Editorial Type: Review Date: 2021-12-09 Views: 561 Tags: Document, PDF, Software, Kubernetes, Workflow, iText, DITO PDF Version:
When creating any business document as part of a PDF workflow there is often a trade-off to be made between the various stakeholders involved: the marketing team may focus on branding, logos, colour schemes etc., while the business users will be more concerned with the business logic and functional requirements (for example showing negative figures in red).

The IT team, meanwhile, has had to juggle these demands along with the system specifications for their applications. Traditionally this has often meant a 'de-coupled' development process with lots of emails or other threads and documentation - which in turn slows down deployment and introduces the potential for errors.

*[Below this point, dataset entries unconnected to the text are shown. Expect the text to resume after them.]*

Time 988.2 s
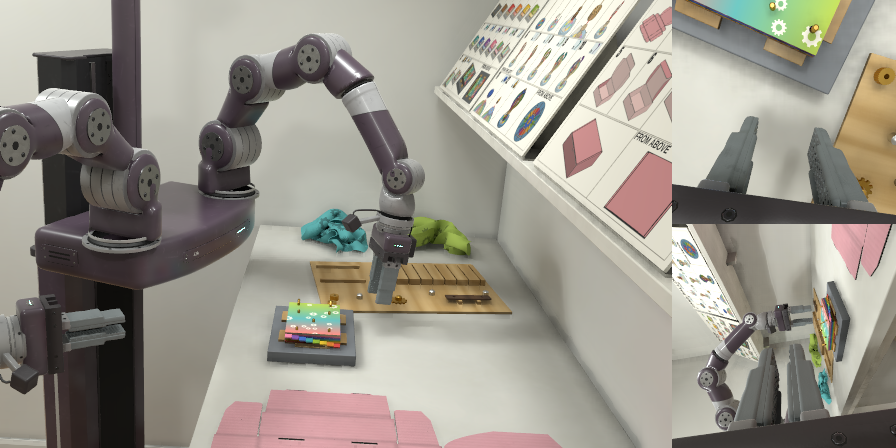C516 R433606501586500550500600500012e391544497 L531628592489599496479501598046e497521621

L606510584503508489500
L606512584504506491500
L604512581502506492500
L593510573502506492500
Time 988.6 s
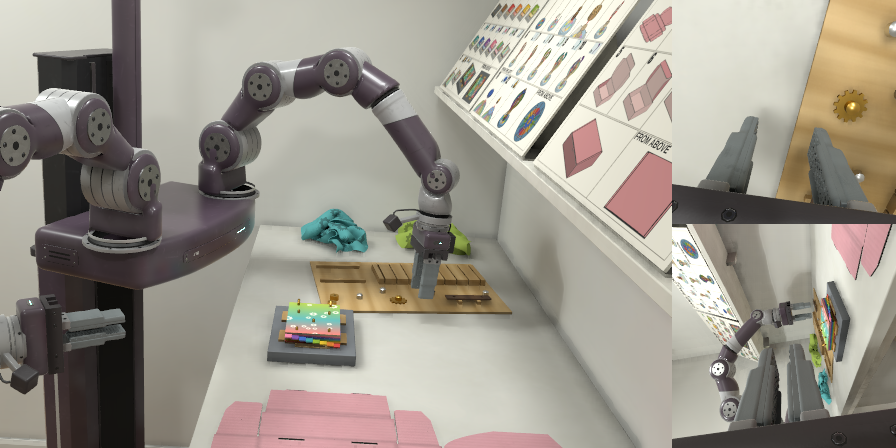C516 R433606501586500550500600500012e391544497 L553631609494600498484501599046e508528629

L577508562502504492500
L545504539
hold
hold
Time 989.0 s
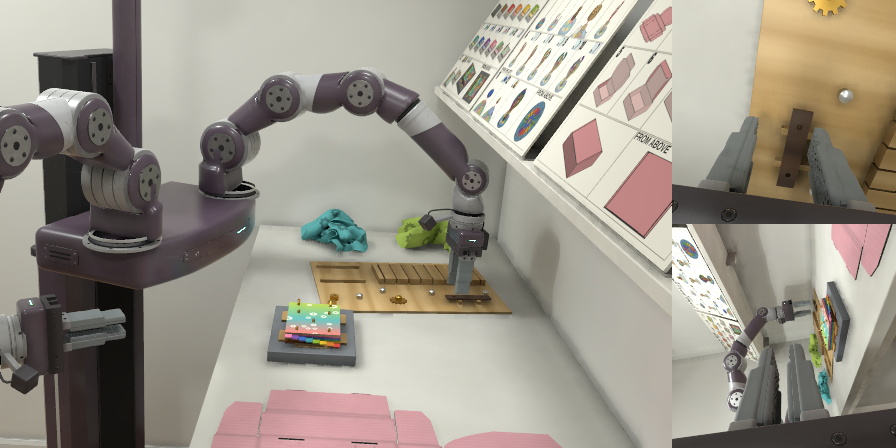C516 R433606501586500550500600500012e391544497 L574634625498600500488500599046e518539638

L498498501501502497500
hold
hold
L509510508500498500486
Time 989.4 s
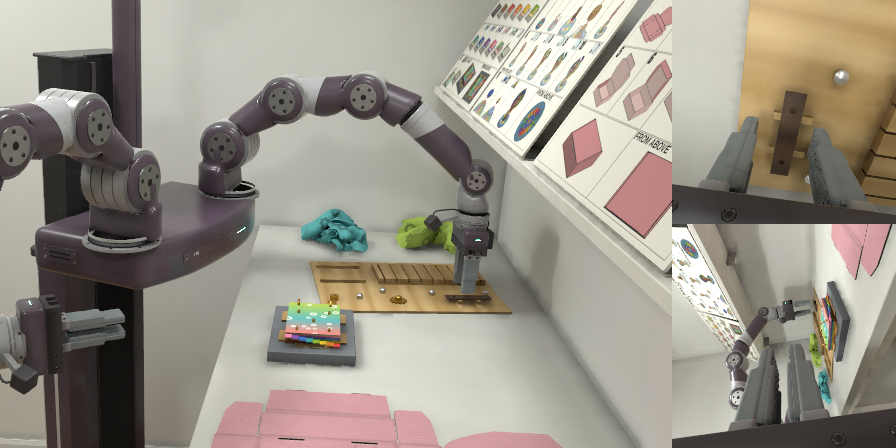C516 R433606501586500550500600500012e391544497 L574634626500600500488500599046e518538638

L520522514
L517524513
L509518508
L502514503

iText DITO aims to bring all these strands together into one 'sandbox', making PDF development and deployment a much smoother and more manageable process, with far less IT involvement required. The software includes Java and REST APIs, and the most recent release makes it easy to design and deploy in the kind of Kubernetes environments where high performance, high availability, and high scalability are key.

The company has been around since 2000 with a focus on 'leveraging the power of PDF', and this newest offering is designed to bring a much higher level of convenience and ease of use to PDF creators in businesses of all sizes. With 125 million users there is no doubting iText's expertise. It is rare to see current document generation solutions exploiting the microservices architecture approach; there's no question it makes a difference in terms of flexibility and simplicity for users.

iText DITO essentially comprises an SDK/API, a Manager, and an Editor element. The SDK/API gives developers the flexibility to integrate its functionality into existing processes and can be customised to meet any document workflow requirements. The Manager and Editor are combined in a browser-based interface, with the former allowing management of templates and template resources, SDK/API instances, workspaces, user access and security roles. For template design tasks, the interface switches to the Editor which offers a wide range of tools for advanced formatting and business logic. Using templates makes it easy to share specific styles and resources, so non-technical users needn’t start from a 'blank page' every time - nor do they need to understand the processes going on behind the design screen.

Using templates also means that if there is a change to Terms and Conditions, say, there is no need to wade through every relevant document to make the change - just modify the footer in a composition template, and it will be reflected in all documents which share that footer.

Once designed, a template document can be easily previewed as a PDF populated with representative sample data from a data collection. These are JSON-based data structures that can be associated with multiple templates. Conditional content management allows users to control which data might appear on any given document dependent on the values in those fields; an example might be localised boilerplate in an invoice footer that changes depending on whether it is sent to a UK or US customer.

iText DITO supports version control, so it is easy to see who last altered a template and why - different stakeholders might, for instance, modify a logo or a font, or alter the business logic behind a particular invoice layout.


VERDICT
iText DITO is a hugely flexible and scalable tool: the days of a business unit attempting to design a PDF document and having to send it through numerous iterations with IT before deployment are gone - with iText DITO the entire process can be slickly and easily managed by even non-technical users.